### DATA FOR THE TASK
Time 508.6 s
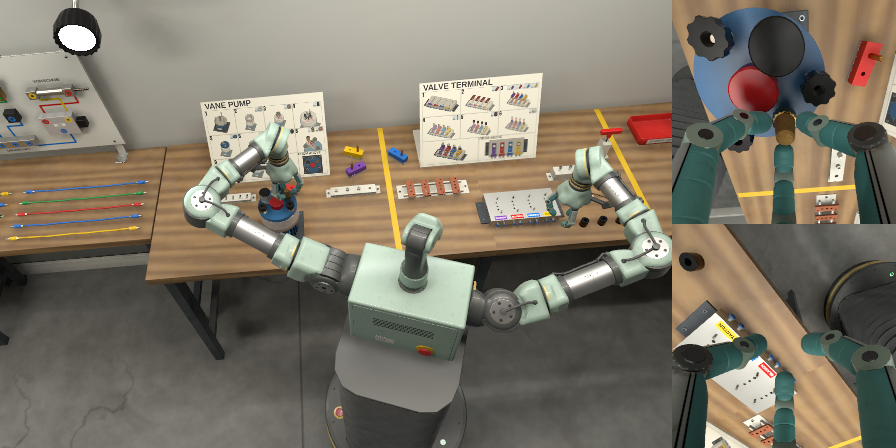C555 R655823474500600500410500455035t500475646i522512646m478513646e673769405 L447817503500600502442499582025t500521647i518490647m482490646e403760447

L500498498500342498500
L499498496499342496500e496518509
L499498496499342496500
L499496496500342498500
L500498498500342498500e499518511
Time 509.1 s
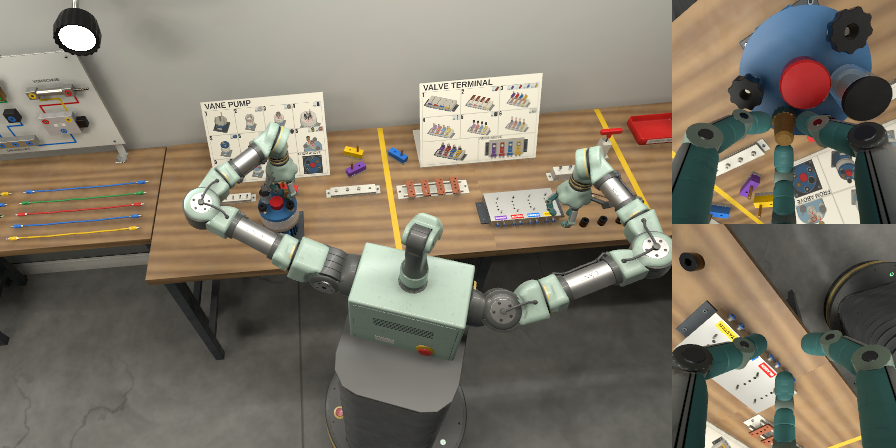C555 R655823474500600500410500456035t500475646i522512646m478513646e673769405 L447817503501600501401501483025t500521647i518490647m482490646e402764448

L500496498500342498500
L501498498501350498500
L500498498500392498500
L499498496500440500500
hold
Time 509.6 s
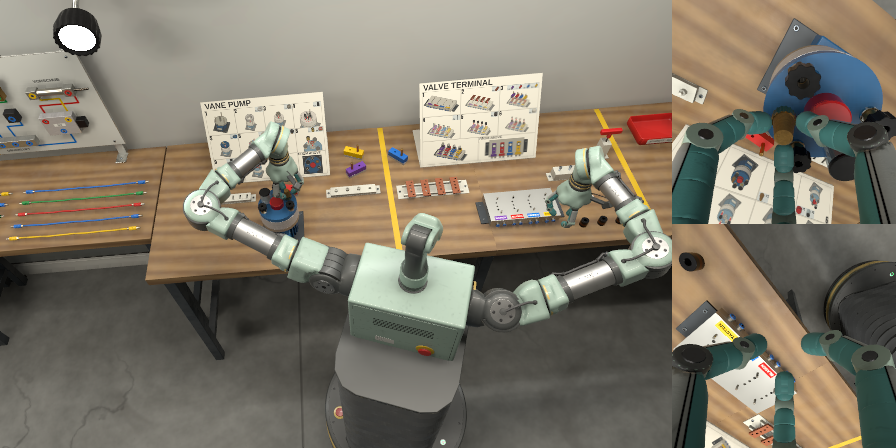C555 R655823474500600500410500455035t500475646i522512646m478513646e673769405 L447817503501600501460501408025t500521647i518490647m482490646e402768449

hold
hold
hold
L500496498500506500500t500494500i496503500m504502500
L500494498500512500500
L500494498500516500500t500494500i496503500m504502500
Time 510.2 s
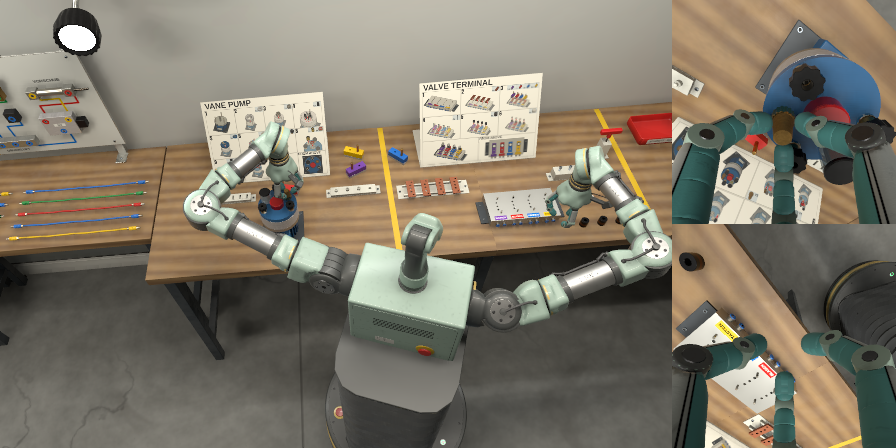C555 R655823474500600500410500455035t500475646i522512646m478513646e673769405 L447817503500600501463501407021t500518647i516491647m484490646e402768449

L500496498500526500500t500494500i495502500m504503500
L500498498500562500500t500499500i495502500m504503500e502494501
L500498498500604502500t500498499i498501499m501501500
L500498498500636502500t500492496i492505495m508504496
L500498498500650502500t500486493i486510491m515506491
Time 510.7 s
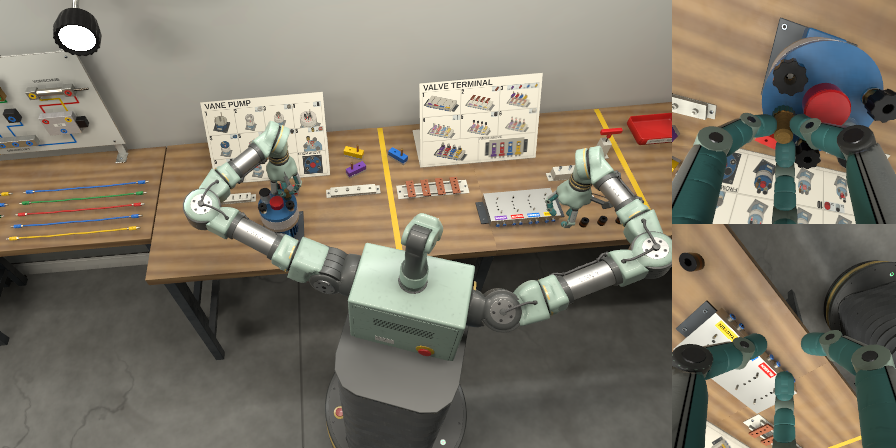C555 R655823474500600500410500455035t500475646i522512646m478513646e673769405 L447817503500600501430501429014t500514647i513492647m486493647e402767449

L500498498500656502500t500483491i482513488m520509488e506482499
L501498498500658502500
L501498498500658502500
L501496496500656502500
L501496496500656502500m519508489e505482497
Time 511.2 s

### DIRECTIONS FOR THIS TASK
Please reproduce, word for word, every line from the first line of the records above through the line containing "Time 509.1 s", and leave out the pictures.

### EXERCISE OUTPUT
Time 508.6 s
C555 R655823474500600500410500455035t500475646i522512646m478513646e673769405 L447817503500600502442499582025t500521647i518490647m482490646e403760447

L500498498500342498500
L499498496499342496500e496518509
L499498496499342496500
L499496496500342498500
L500498498500342498500e499518511
Time 509.1 s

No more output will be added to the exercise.